MultiSpectral images are essentially arrays of ImageSingleBands. To set or get a pixel value first access the particular band that needs to be changed then use the standard accessors inside of ImageSingleBand.

Filters

public static void procedural( ImageUInt8 input )
{
	ImageUInt8 blurred = new ImageUInt8(input.width,input.height);
	BlurImageOps.gaussian(input,blurred,-1,blurRadius,null);

Applies Gaussian blur to an image using a type specific procedural interface.

public static <T extends ImageSingleBand, D extends ImageSingleBand>
void generalized( T input )
{
	Class<T> inputType = (Class<T>)input.getClass();

	T blurred = GeneralizedImageOps.createImage(inputType,input.width, input.height);
	GBlurImageOps.gaussian(input, blurred, -1, blurRadius, null);

Applies Gaussian blur to an image using an abstracted procedural interface. Note the G in front of BlurImageOps that indicates it contains generic functions.

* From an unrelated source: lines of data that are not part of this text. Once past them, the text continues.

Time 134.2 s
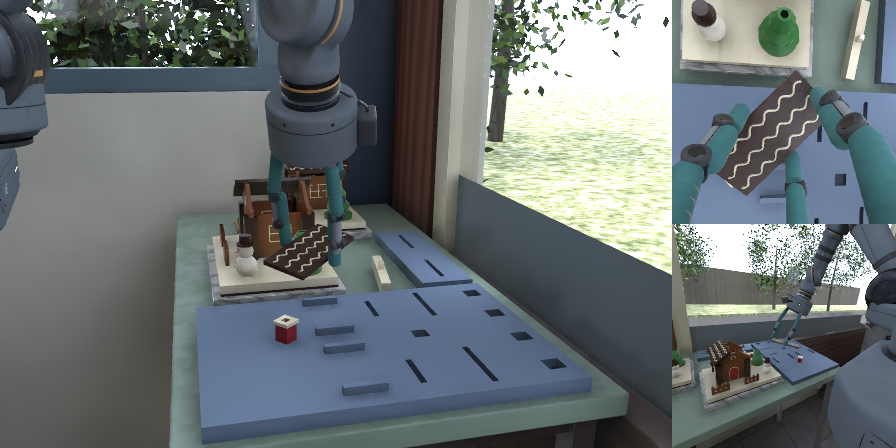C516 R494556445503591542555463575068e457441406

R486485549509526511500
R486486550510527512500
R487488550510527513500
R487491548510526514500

public static <T extends ImageSingleBand, D extends ImageSingleBand>
void filter( T input )
{
	Class<T> inputType = (Class<T>)input.getClass();
	T blurred = GeneralizedImageOps.createImage(inputType, input.width, input.height);
	BlurFilter<T> filterBlur = FactoryBlurFilter.gaussian(inputType, -1, blurRadius);
	filterBlur.process(input,blurred);

Creates an image filter class for computing the Gaussian blur. Provides greater abstraction.

// type specific sobel
GradientSobel.process(blurred, derivX, derivY, FactoryImageBorder.extend(input));
// generic
GImageDerivativeOps.sobel(blurred, derivX, derivY, BorderType.EXTENDED);
// filter
ImageGradient<T,D> gradient = FactoryDerivative.sobel(inputType, derivType);
gradient.process(blurred,derivX,derivY);

Three ways to compute the image gradient using a Sobel kernel.

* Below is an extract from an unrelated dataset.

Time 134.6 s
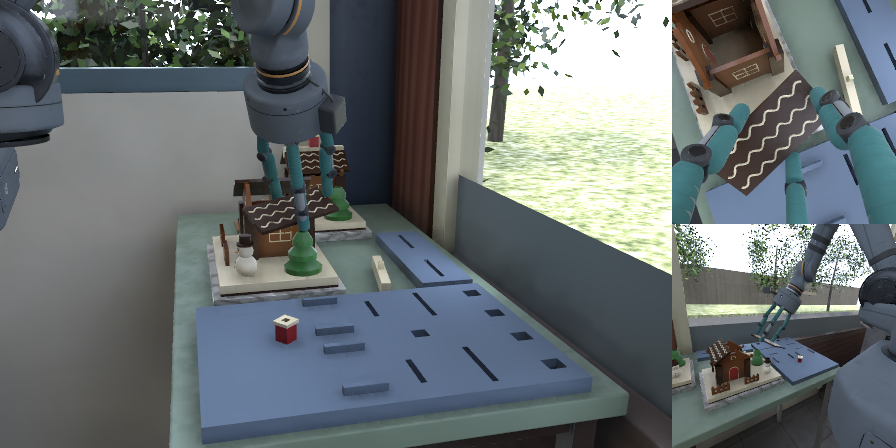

public static <T extends ImageSingleBand, D extends ImageSingleBand>
void example( T input , Class<D> derivType ) {
	AnyImageDerivative<T,D> deriv = GImageDerivativeOps.createDerivatives((Class<T>)input.getClass(),derivType);

	deriv.setInput(input);
	D derivX = deriv.getDerivative(true);
	D derivXXY = deriv.getDerivative(true,true,false);

Useful class for computing arbitrary image derivatives. Computes 1st order x-derive and then 3rd order xxy derivative.

Binary Images

ThresholdImageOps.threshold(image, binary, 23, true);

Creates a binary image by thresholding the input image. Binary must be of type ImageUInt8.

binary = BinaryImageOps.erode8(binary,null);

Apply an erode operation on the binary image, writing over the original image reference.

BinaryImageOps.erode8(binary,output);

Apply an erode operation on the binary image, saving results to the output binary image.

BinaryImageOps.erode4(binary,output);

Apply an erode operation with a 4-connect rule.

int numBlobs = BinaryImageOps.labelBlobs4(binary,blobs);

Detect and label blobs in the binary image using a 4-connect rule. blobs is an image of type ImageSInt32.

BufferedImage visualized = VisualizeBinaryData.renderLabeled(blobs, numBlobs, null);

Renders the detected blobs in a colored image.

BufferedImage visualized = VisualizeBinaryData.renderBinary(binary,null);

Renders the binary image as a black white image.